One day last week I was talking to a colleague about my saga and she said, "Come to the gym with us" - she and a friend go at 6am most days.
I didn't commit — but finally last Tuesday morning I got up early and went to a 6am ride class (cycling). It only goes for half an hour thank goodness, I don't think I could have managed much more.
Then I joined my colleague and her friend, whom I also know. So the "friend" knows a bit about exercises and how to use the machines at the gym.
First she put huge weights on the end of a bar and we were to do rows and things.
I've done these exercises before but there's no way I could lift that weight. I did them with just the bar. We did a range of exercises all designed to "strengthen the upper body". I had to change weights on everything. But I did it. Felt great.
I was a bit "groany" at work that day every time I stood up but all in all I was feeling fine and proud of myself for finally doing something.

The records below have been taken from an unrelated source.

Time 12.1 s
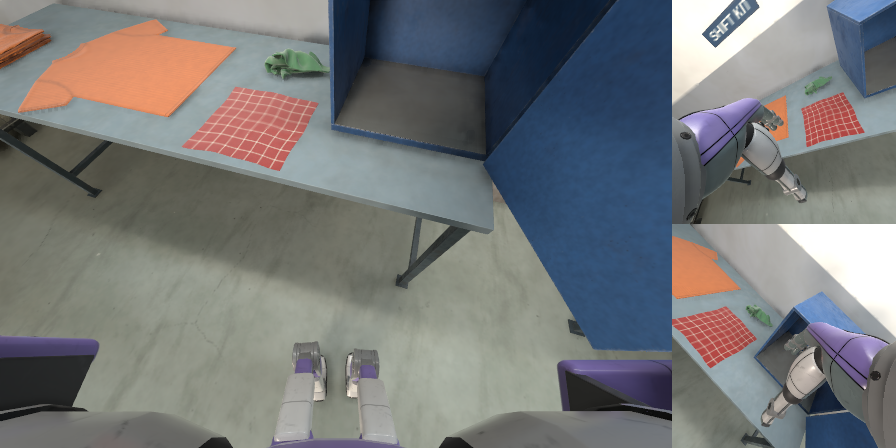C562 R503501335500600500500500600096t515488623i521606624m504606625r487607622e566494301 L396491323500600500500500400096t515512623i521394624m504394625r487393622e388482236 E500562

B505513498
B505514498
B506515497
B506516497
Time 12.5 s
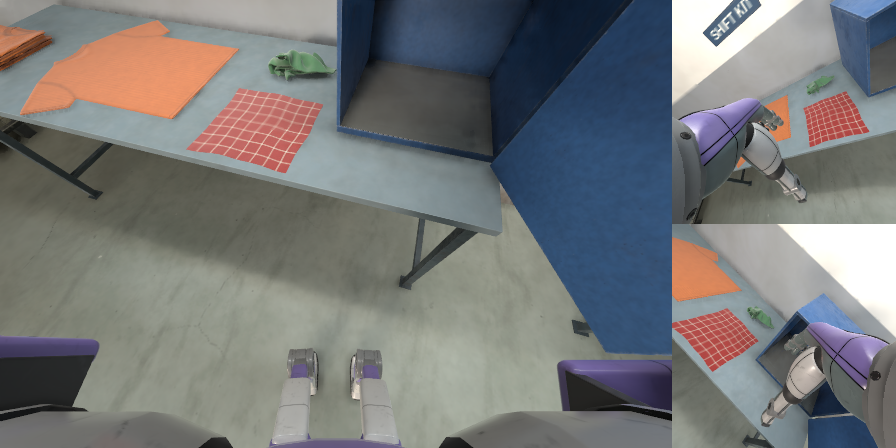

Next morning I was at the gym just after 6am. Ten-minute warm-up on the bikes or treadmill was called for. Then it was time to work on legs.
Again I couldn't do the weights they did but I did all the exercises. "Friend" had us squatting, lunging and more squatting. Then we went on this machine where you basically lie down and push the weight away with your legs.

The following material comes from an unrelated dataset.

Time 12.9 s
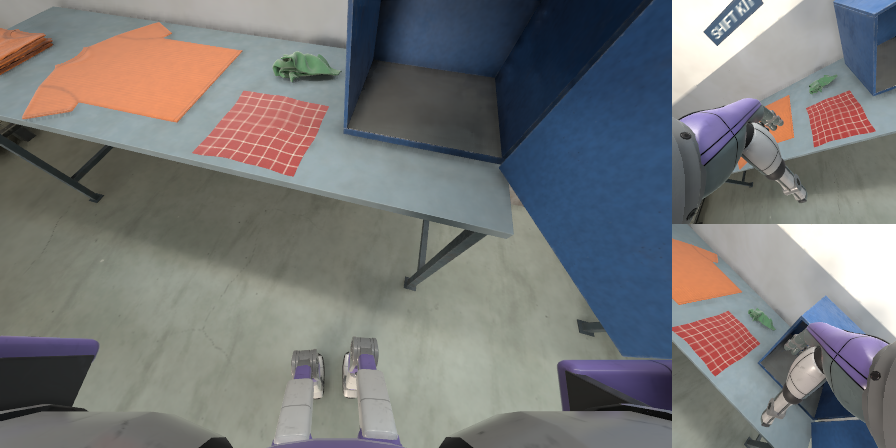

On and on it went. While one of us was on the machine the other two had to do pulsing squats. I was thinking to myself during the procedure "this is going to hurt tomorrow, maybe I should stop". But I never listen to myself — I wish I had.
Three times each we went through this and then finally it was over. "Right," said "friend", "that's the last 15."

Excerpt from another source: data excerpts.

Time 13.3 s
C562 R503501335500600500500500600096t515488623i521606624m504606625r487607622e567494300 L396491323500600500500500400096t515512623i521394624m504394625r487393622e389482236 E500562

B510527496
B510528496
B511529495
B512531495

My big mouth did its usual — "15," I laughed, "I've only been doing 12 reps each time."
"Friend" looked at me out of the corner of her eye and said, "Well you better get back on and do another 12 to make up for it." They laughed. I did not.
We finished with planks and then it was over and off I went home, again feeling rather proud of myself but with this little nagging voice in my head saying, "you are going to be sorry".
By the end of the day I knew I was going to be in big trouble the next day.
And boy oh boy, was I ever. I could barely walk. Going from sitting to standing was painful — basically I winced every time I moved. The following day was no better but I made myself go for a walk because I thought it might help. It didn't.
When will I ever learn? Needless to say I haven't been back to the gym since.
I will eventually make my way back — if only for my arms' sake — because according to my 5-year-old grandson my upper arms "have a lot of blood in them".
However if I see "friend" I might just look the other way or run for my life.
■Linda Hall is assistant editor of Hawke's Bay Today.